In fact, the opposite appears true. A study found that due to the hygiene
factor, circumcised men had more varied sexual activities and were more
likely to receive oral sex. Women prefer sex with circumcised men because
of the better cleanliness and smell.
HIV prevention
Right now, what’s getting
the most attention is HIV prevention. At 60 to 70 percent effectiveness
in prevention, it’s like some vaccines. Uncircumcised men are also
about three times as likely to harbor HPV, which causes both penile
and cervical cancer. Almost 100 percent of penile cancer cases are in
uncircumcised men. And the risk of cervical cancer doubles in female
partners of uncircumcised men. Circumcision also protects against other
STDs, particularly Chlamydia (one of the most common STDs in American
teens and a cause of infertility). It’s twice as common in women who
have sex with uncircumcised men.
Benefits outweigh risks
Circumcision is an operation,
so there’s always risk of surgical complications. But if it’s performed
by an experienced operator, the risk of complication is about one in
three hundred. And even if there is
bad work performed, these complications are usually minor. In terms
of benefits versus risks, there’s just no contest.
Prevention, not abuse
There’s the argument that
circumcision violates newborn rights. But does that really make sense?

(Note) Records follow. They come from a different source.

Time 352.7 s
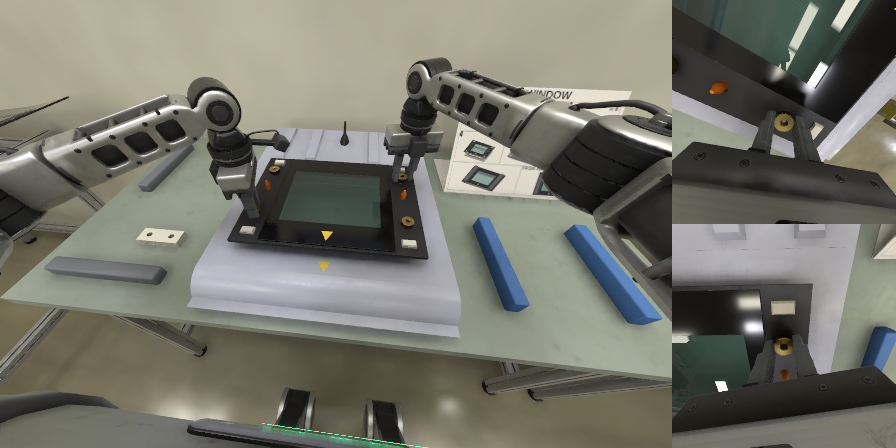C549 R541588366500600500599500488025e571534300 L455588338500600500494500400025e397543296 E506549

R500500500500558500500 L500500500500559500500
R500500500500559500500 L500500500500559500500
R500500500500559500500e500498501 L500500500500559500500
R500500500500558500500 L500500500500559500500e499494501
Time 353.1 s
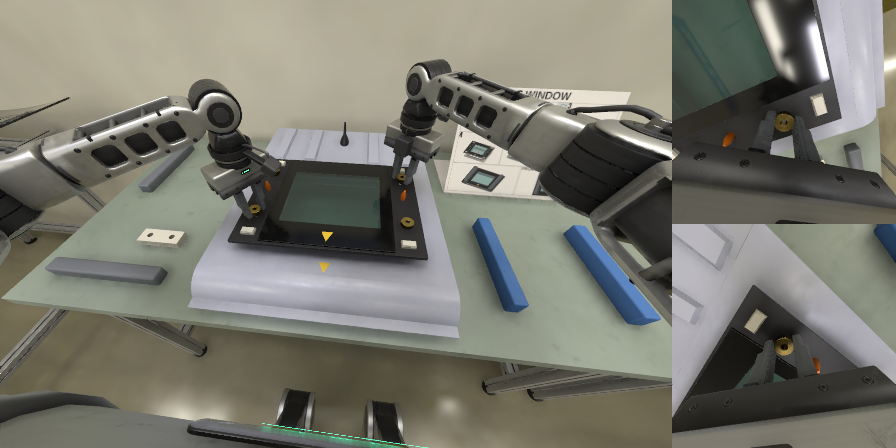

We’re talking about something that has significant benefits, just
like immunizations. You can’t ask
a baby if he wants it, and if you ask when he’s a toddler, he’d
say no. The parents make the decisions. We’re talking about a preventative
health measure here, not abuse."
Dr. Edgar Schoen, M.D., author of Ed Schoen on Circumcision, is a Clinical Professor of Pediatrics Emeritus at UC-San Francisco, spent 24 years as Chief of Pediatrics at Kaiser Permanente in Oakland and was Chairman of the American Academy of Pediatrics' 1989 Task Force on Circumcision.